We are acutely aware of the impact that the cost of living has on mental health, which is why this Conservative Government spent over £350 billion during the pandemic on protecting people’s jobs and over £60 billion during the recent cost of living pressures to pay for their energy bills.
The Centre for Mental Health, the British Psychological Society and others have raised serious concerns about the UK Government’s new back to work plan, warning that the increased threat of applying benefit sanctions or coercing people into jobseeking will be detrimental to claimants struggling with their mental health. Does the Minister share my concern about this, and has she made any representations to her Cabinet colleagues about the mental health impact of these measures?
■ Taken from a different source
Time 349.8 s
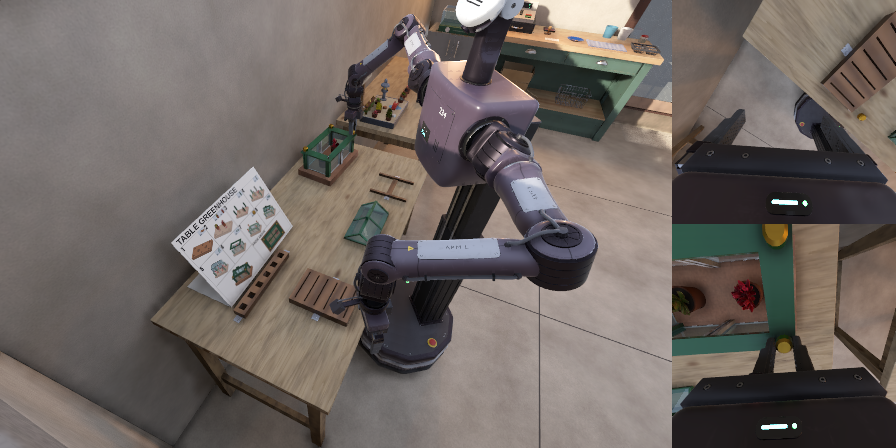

That is the difference between the SNP and the Conservatives: we have aspiration for people, and we absolutely want to support people with mental health problems and illness to get into work. They should have the same opportunities to get into work, and not just to get a job, but to get a good job and get a career. If we look at its website, Mind supports people getting into work, saying that it is not just a source of income, but provides a “sense of identity” and “structure” as well as support, confidence and ambition.
A recent study by Magic Breakfast and the British Nutrition Foundation found that eating a healthy breakfast can improve the nutritional intake of the most vulnerable children, improving their physical and cognitive development and their mental health. Will my hon. Friend work with colleagues in the Department for Education to consider expanding school breakfast provision in order to reduce the health impact of child food insecurity?
We want a more cross-Government approach to mental health provision, and that is why in our suicide prevention strategy we are working with multiple Departments. My hon. Friend asks about support for nutrition in schools, and I will certainly raise that with colleagues in the Department for Education to see what more can be done.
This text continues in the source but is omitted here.